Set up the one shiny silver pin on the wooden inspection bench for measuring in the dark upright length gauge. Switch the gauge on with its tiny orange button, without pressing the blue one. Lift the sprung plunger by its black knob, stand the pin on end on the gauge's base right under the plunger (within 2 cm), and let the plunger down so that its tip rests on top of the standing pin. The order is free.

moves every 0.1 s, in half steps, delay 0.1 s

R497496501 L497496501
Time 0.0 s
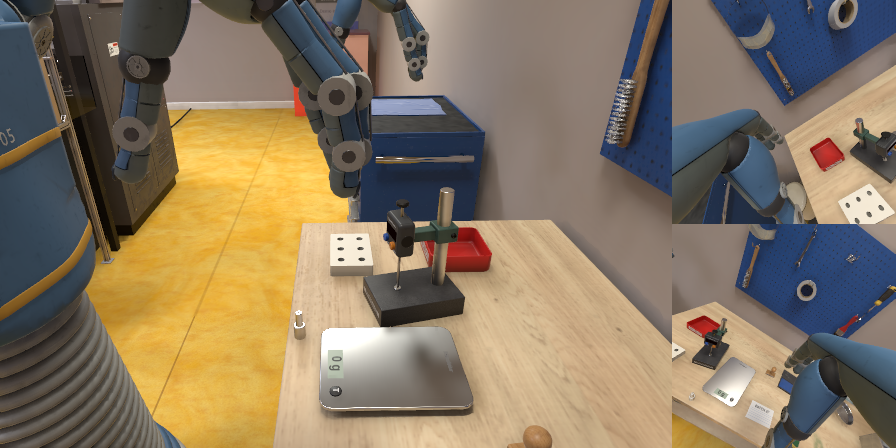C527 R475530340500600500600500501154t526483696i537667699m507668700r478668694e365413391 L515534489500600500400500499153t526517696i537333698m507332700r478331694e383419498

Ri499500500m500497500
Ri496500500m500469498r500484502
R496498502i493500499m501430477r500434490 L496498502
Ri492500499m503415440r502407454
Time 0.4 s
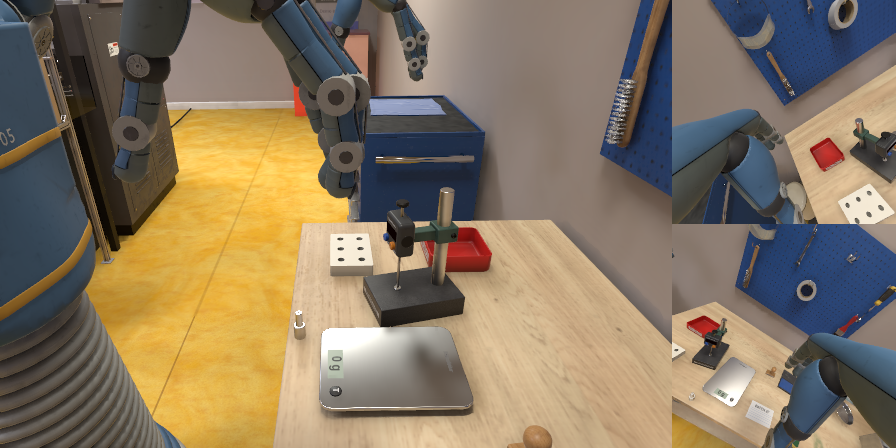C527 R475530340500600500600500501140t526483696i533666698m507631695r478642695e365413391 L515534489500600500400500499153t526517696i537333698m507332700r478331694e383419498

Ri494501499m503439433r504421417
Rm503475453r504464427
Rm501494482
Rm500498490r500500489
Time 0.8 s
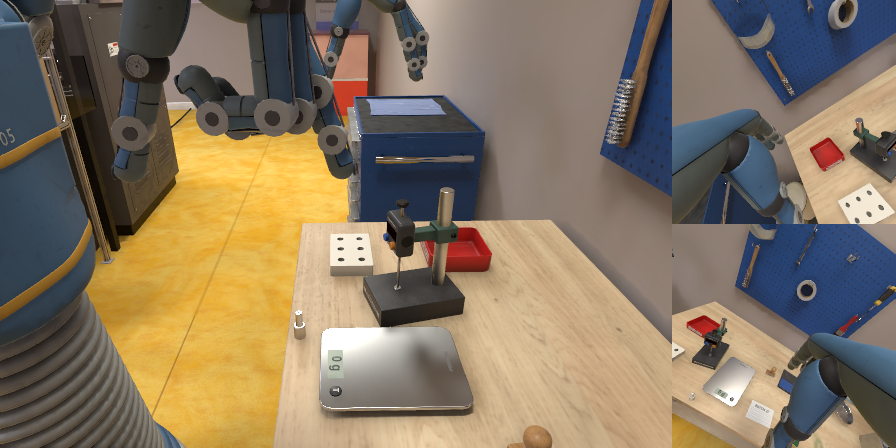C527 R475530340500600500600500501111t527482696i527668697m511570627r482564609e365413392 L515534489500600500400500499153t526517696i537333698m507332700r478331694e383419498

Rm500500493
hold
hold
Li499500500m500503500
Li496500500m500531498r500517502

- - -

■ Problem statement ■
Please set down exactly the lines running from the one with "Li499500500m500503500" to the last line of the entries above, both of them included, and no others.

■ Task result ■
Li499500500m500503500
Li496500500m500531498r500517502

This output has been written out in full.